There were some caveats regarding the overall quality of the evidence. Trimmed-and-filled results mostly suggested publication bias did not affect findings, but the insulin finding may be overstated and some of the lipid findings understated. Inferences were sometimes made from a very small number of studies (especially regarding biomarkers of glucose and lipid metabolism), which is especially concerning with the findings varying so much between studies.
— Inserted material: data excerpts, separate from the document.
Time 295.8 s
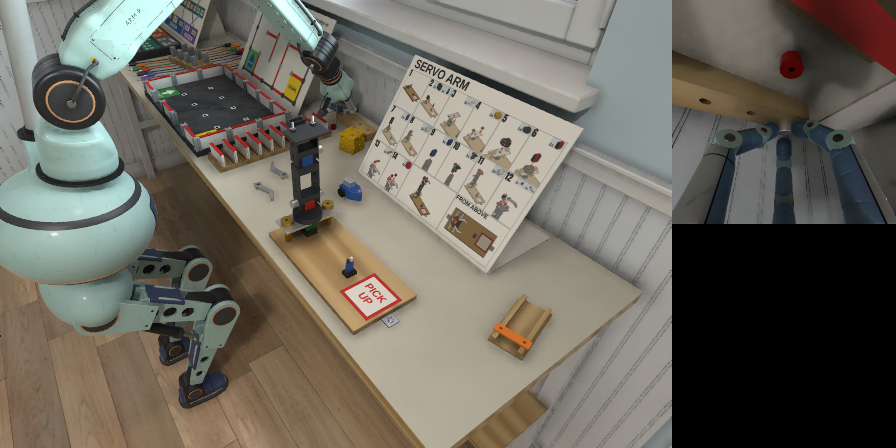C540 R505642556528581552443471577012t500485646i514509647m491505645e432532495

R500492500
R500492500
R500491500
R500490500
The paucity of ‘low’ RoB studies is a limitation, though importantly most studies had an ‘unclear’ rather than a ‘high’ RoB and the meta-regressions did not usually show high RoB equated to the most promising results (if anything, findings showed the opposite).

Conclusions

This systematic review with meta-analyses synthesised the body of work concerning the effectiveness of sedentary behaviour interventions on biomarkers of cardiometabolic risk, specifically: body anthropometry; blood pressure and related haemodynamics; glucose metabolism; lipid metabolism and inflammation. Consistent with evidence from prior observational research and acute laboratory-based experiments (<7 days) linking sedentary behaviour with cardiometabolic health,^{8 11 12} the evidence from ≥7 days interventions in free-living conditions showed small improvements in some cardiometabolic biomarkers. These biomarker improvements definitively occurred in response to interventions targeting sedentary behaviour (alone or alongside physical activity), but how they occurred in response to sedentary reductions and increases in various forms of physical activity remains unclear. Our review indicated that studies in clinical populations, ethnicities other than Caucasian or ‘white’ in predominantly Western countries, and evaluation of biomarkers of inflammation and postprandial metabolism are key areas for future research.

What is already known.

• Recent reviews have demonstrated sedentary-reduction interventions are effective at modifying behaviour (reducing sitting).
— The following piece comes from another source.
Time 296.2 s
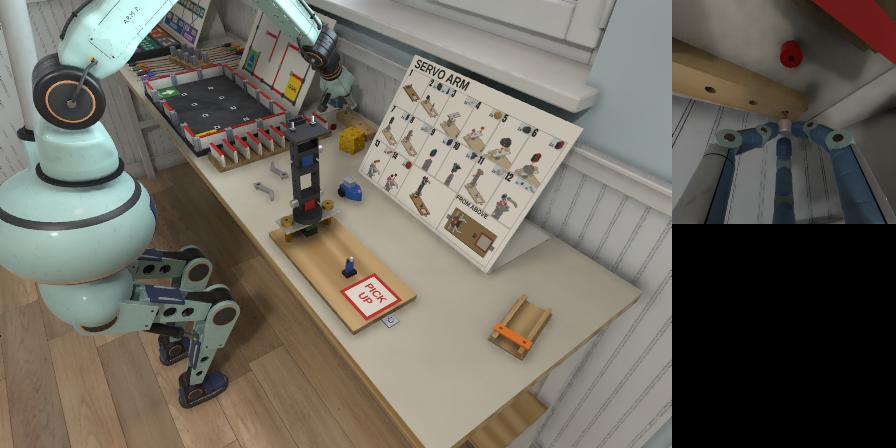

• Observational and experimental research (mostly acute laboratory-based work) links both high volumes and prolonged periods of sedentary behaviour (sitting) with adverse health outcomes.

• However, less is known about the nature and extent of health effects with sedentary behaviour interventions over longer periods and under free-living conditions.

What are the new findings.

• This review evaluated the evidence regarding the impact that interventions to reduce sedentary behaviour, alone or in combination with physical activity increases, may have on important indicators of cardiometabolic risk, when intervening for ≥7 days under free-living conditions.

• Available evidence for different outcomes ranged from 6 to 25 controlled trials. On average, these interventions led to modest improvements in selected indicators of body anthropometry, glucose and lipid metabolism, and blood pressure regulation, with no adverse effects observed.

• Potential improvements for future research were noted: more high-quality studies and interventions > 12 months; more population diversity (based on ethnicity, age, and clinical factors); more sensitive biological indicators; and, more studies evaluating vascular function and inflammation.